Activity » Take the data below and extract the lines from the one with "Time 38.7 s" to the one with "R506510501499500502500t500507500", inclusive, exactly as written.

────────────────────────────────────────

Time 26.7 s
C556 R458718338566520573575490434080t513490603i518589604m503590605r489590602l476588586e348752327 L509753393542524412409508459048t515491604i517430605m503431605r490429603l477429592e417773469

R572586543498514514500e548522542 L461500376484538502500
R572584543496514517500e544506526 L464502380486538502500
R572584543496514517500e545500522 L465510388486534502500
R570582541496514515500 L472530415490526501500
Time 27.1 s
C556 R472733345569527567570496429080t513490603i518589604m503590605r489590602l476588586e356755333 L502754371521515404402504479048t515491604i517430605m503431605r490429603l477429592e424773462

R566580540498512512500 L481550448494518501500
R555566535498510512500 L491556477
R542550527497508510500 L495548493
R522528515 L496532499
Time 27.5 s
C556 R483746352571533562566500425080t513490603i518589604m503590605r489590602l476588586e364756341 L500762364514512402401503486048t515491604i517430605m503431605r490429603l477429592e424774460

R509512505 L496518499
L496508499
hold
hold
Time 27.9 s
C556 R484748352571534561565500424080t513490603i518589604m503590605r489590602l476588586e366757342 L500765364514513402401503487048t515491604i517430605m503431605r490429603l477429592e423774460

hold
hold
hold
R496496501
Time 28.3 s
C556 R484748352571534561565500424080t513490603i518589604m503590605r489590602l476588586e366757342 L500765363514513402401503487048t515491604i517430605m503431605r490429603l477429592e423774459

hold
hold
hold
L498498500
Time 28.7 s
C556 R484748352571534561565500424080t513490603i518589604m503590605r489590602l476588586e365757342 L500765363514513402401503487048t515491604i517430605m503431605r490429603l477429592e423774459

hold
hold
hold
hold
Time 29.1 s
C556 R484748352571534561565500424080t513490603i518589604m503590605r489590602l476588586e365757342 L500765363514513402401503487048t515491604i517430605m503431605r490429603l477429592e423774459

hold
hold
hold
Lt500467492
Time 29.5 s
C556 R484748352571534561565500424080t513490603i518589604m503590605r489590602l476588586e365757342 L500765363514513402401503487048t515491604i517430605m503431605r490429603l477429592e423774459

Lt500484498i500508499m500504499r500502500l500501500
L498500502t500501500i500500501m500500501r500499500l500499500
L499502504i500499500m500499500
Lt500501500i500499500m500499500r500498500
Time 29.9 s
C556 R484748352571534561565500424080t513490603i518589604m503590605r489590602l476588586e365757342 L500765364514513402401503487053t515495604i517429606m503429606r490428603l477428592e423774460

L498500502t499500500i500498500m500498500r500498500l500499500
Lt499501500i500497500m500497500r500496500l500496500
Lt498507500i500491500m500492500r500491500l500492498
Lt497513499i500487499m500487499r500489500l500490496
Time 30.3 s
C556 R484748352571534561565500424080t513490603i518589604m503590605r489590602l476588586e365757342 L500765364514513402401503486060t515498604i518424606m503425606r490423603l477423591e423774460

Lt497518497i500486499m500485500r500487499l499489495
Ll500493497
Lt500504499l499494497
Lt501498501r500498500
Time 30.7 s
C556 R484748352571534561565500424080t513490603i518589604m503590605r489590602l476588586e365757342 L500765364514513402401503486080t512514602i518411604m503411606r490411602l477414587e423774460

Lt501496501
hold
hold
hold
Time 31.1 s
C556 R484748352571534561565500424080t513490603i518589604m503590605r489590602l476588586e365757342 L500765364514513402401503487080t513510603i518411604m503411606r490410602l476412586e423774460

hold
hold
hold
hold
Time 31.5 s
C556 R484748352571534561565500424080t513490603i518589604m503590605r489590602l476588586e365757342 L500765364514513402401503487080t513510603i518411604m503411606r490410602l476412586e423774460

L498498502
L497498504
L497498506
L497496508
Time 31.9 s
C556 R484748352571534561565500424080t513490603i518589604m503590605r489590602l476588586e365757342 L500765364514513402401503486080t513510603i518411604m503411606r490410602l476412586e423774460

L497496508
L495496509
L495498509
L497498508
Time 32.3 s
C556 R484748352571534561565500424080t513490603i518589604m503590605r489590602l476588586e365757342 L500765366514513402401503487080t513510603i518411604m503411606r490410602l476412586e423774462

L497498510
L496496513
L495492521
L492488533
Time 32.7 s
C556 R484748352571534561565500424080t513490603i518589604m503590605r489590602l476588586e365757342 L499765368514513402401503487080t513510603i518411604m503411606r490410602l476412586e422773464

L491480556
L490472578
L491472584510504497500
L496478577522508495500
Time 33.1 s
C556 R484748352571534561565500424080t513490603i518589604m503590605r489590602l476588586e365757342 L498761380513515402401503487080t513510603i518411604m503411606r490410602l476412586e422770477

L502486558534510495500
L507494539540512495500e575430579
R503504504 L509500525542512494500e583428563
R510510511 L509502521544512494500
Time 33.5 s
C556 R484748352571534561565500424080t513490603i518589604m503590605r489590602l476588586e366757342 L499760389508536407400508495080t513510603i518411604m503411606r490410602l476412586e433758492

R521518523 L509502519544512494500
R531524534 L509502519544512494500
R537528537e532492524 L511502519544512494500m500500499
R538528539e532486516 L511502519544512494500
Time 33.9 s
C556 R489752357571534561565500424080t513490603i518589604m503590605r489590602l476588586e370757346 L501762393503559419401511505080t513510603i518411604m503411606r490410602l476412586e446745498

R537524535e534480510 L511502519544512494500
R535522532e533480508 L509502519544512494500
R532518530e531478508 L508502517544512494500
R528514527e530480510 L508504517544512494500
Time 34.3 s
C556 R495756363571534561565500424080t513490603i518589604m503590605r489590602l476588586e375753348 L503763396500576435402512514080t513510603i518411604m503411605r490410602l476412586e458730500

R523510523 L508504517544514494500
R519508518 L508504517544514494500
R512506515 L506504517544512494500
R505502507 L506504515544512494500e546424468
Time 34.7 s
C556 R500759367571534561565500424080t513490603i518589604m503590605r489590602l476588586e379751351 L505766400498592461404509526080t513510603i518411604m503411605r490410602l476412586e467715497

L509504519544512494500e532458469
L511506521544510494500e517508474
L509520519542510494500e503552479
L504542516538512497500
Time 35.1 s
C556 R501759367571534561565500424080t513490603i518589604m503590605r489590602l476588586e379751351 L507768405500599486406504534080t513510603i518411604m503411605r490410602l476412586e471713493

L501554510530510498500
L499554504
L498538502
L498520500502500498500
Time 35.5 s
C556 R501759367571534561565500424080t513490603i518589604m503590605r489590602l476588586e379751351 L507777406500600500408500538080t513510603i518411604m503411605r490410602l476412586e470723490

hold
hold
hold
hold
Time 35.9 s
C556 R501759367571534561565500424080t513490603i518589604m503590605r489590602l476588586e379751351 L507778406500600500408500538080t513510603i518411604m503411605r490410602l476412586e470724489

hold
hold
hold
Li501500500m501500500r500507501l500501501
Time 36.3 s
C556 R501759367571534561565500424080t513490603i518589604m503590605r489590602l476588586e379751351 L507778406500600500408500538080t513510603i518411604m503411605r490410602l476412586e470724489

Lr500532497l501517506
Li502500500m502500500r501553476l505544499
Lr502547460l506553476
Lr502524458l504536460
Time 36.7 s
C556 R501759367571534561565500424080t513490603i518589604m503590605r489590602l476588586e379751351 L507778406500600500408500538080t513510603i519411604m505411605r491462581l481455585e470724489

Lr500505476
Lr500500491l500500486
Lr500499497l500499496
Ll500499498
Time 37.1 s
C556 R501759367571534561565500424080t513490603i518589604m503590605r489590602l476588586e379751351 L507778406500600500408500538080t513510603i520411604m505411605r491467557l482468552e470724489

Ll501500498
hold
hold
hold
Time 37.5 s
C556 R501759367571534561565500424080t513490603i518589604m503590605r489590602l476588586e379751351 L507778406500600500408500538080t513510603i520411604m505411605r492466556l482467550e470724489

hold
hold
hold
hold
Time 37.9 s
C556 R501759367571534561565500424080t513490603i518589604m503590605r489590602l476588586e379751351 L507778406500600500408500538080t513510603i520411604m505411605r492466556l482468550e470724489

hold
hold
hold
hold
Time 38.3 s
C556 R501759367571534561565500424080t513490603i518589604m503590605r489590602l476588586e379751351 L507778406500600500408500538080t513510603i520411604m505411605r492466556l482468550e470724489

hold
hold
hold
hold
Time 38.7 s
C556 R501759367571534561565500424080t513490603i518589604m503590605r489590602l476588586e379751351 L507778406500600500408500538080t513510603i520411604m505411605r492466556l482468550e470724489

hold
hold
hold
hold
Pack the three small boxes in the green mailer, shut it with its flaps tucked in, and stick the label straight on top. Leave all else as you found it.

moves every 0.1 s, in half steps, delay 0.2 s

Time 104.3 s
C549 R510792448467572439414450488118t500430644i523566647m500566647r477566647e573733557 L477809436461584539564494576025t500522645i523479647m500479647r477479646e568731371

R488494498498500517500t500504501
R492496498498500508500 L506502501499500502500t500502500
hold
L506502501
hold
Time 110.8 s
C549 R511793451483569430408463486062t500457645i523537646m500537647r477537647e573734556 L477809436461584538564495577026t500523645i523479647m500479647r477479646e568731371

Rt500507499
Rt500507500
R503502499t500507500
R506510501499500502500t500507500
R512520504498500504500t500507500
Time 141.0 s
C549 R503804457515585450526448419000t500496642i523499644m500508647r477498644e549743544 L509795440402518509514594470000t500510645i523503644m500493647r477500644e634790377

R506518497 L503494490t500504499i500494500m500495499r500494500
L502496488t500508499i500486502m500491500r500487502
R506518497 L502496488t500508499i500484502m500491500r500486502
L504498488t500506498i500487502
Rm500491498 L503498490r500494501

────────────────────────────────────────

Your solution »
Time 38.7 s
C556 R501759367571534561565500424080t513490603i518589604m503590605r489590602l476588586e379751351 L507778406500600500408500538080t513510603i520411604m505411605r492466556l482468550e470724489

hold
hold
hold
hold
Pack the three small boxes in the green mailer, shut it with its flaps tucked in, and stick the label straight on top. Leave all else as you found it.

moves every 0.1 s, in half steps, delay 0.2 s

Time 104.3 s
C549 R510792448467572439414450488118t500430644i523566647m500566647r477566647e573733557 L477809436461584539564494576025t500522645i523479647m500479647r477479646e568731371

R488494498498500517500t500504501
R492496498498500508500 L506502501499500502500t500502500
hold
L506502501
hold
Time 110.8 s
C549 R511793451483569430408463486062t500457645i523537646m500537647r477537647e573734556 L477809436461584538564495577026t500523645i523479647m500479647r477479646e568731371

Rt500507499
Rt500507500
R503502499t500507500
R506510501499500502500t500507500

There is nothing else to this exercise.